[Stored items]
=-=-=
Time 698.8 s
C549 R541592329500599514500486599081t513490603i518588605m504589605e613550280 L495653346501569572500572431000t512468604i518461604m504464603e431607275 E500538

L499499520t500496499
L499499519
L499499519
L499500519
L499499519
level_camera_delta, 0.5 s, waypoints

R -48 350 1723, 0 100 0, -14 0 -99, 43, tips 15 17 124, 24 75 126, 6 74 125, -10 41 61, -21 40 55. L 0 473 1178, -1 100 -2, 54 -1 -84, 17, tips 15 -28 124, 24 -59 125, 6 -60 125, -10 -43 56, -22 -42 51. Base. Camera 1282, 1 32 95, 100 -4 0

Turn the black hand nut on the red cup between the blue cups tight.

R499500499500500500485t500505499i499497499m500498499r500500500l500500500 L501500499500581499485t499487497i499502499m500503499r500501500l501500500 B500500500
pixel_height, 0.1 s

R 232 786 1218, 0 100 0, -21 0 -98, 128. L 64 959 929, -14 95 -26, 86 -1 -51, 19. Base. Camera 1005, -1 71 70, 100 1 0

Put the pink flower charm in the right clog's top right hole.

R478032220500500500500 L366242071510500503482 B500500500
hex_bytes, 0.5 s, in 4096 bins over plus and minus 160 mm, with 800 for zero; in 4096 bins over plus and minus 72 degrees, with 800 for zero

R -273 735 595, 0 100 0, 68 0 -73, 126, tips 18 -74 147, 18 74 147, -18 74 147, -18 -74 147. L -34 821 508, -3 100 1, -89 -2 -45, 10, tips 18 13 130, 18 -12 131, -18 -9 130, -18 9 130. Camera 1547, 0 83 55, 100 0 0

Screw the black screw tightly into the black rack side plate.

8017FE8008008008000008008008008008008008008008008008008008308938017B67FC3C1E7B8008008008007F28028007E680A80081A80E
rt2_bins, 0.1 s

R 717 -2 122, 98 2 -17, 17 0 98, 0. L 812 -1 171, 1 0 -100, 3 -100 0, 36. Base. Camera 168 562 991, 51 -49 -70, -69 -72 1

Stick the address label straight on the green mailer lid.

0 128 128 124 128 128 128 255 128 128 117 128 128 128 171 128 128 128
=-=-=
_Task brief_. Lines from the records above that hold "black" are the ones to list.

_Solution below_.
Turn the black hand nut on the red cup between the blue cups tight.
Screw the black screw tightly into the black rack side plate.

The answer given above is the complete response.